Afghans: 'Death to Canadians'
Angry Afghan villagers chanted "Death to the Canadians" and paraded the blood-spattered bodies of two young children through the streets of Kandahar city today after a tribal elder accused Canada of firing the shell that killed them.
Residents of the village of Salehan, about 15 kilometres southwest of the city, staged an angry protest outside the white gates of the Kandahar provincial council office after an elder in the war-racked district of Panjwaii laid the blame for the tragedy at the feet of Canadian forces.
The allegation, which prompted the army to launch an immediate investigation, was one of several conflicting accounts to emerge today about exactly what caused the fatal explosion.
The protest, however, left little doubt that the tragedy had shaken the village–a community financed in part by Mohammed Bin Rashid, the ruler of Dubai, and dedicated, ironically, to housing those maimed and dismembered by war–to its foundations.
The victims, two boys who looked to be in their pre-teens, were laid out in the open back of a red three-wheeled wooden taxi known as a "tuk-tuk," their bodies partially covered with a blood-stained pink sheet.
One child, who had clearly suffered a horrifying abdominal wound, was lying on his back, his lifeless brown eyes wide open and his face spattered with blood. The second child, with a mess of brown hair, was arranged beside his companion, his face turned away.
Angry relatives and friends wailed with grief at the side of the vehicle as bystanders, visibly aghast at the spectacle unfolding before them, covered their mouths with the cloth tails of their turbans.
The Canadian military said the children were most likely killed when they somehow came across unexploded munitions in a field outside of the tiny community, which is also known as Mohammed Bin Rashid Village.
"This area is known–at least by us, and I assume it is the case with the residents–(to be) littered with all kinds of unexploded ordnance and mines," said Maj. Mario Couture, a spokesman for Task Force Kandahar.
"It's a very dangerous area, so anything is possible."
Couture confirmed that Canadian troops had been conducting range practice in the vicinity of the village on Sunday, firing all sorts of heavy weapons–up to and including the mighty Leopard tank cannon–but he insisted the soldiers walked the area to ensure it was clean.
"Our troops are conducting ranges frequently to maintain their level of competency with the weapons they're using," he said.
"All I know is that they did cover the ground (to) make sure nothing was left."
NATO has been engaged in an aggressive ad campaign among local Afghans advising them "not to pick up or play with unidentified or unexploded ordanence in the ground," Couture said.
Some villagers, however, tell a different story.
They claimed the settlement, which is known by locals simply as ``the handicapped village," came under mortar fire today, hours after Canadian troops had completed their range exercises.
A mortar round, fired from the direction of a Canadian forward operating base to the west of the village, landed among the children, who were on their way back from a local madrassa.
"This is disgusting, firing these kind of mortars on civilains," said Abdul Wahid, a resident of Salehan.``This (is) unbearable for us."

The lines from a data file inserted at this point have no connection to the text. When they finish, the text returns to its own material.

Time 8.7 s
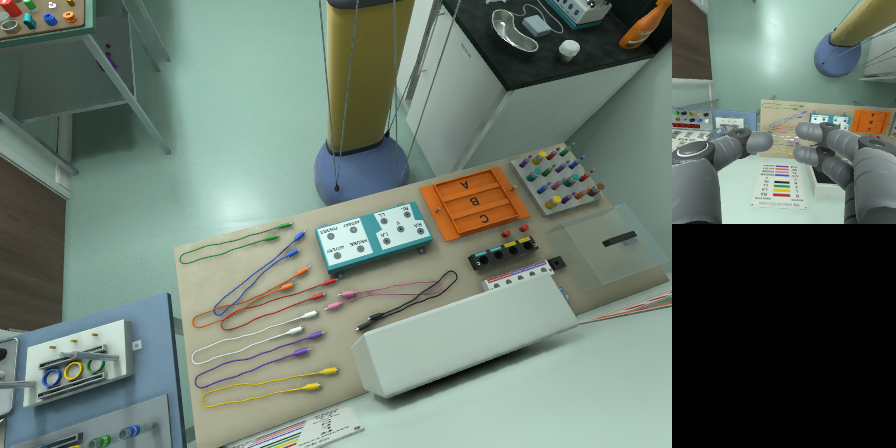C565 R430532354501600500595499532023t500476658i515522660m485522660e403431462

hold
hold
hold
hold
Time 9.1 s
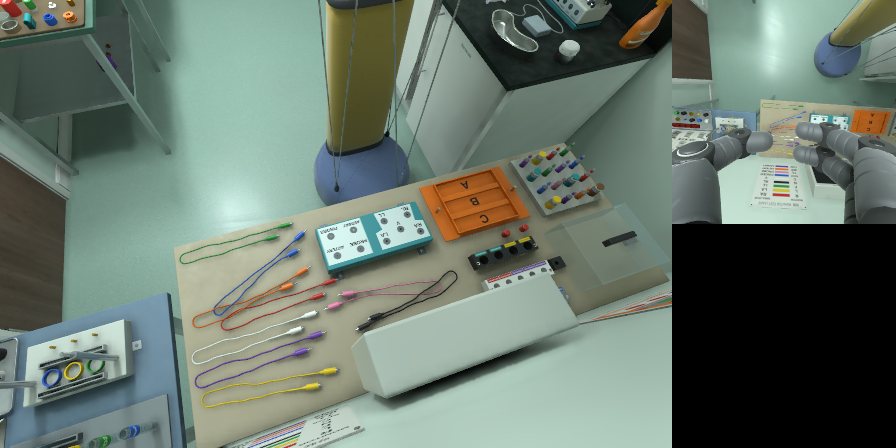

In addition to the Canadian military investigation, Afghan police were also trying to determine today exactly what happened, but pointed an early finger of blame squarely at the Taliban.
Col. Matiullah Khan Qatah, the provincial police chief, insisted the Canadians could not have been responsible for the tragedy and tried to sway the protest's angry leaders.
"I don't know that they were satisfied or not," Qatah said in an interview late today.
Couture, meanwhile, was unable to reconcile the differing accounts. There was also no clear indication how many children were wounded in the blast.
Officials at Kandahar's main hospital said they treated three people in connection with the explosion–two boys aged 4 and 8, plus a 20-year-old man.
NATO officials, however, insisted only two other people were wounded.
A spokesman for Tooryalai Wesa, Kandahar's provincial governor and an Afghan-Canadian, refused comment on the tragedy and barred local journalists from interviewing the wounded or family members of the victims who were gathered at the hospital.
Assadullah Wafa, the former governor of Helmand province and now a top corruption investigator for the federal government in Kabul, said he's spoken with the police chief about the attack.
But Wafa, who was in a nearby meeting hall when the protest took place, said he had no further details because he "had not received a written report."
Just three months ago, Salehan was the scene of a shura involving the former commander of Canadian troops, Brig.-Gen. Denis Thompson, local Afghan leaders and Canadian officials, including development representatives.
At the time, expectations were high that the village would be the focus of future development.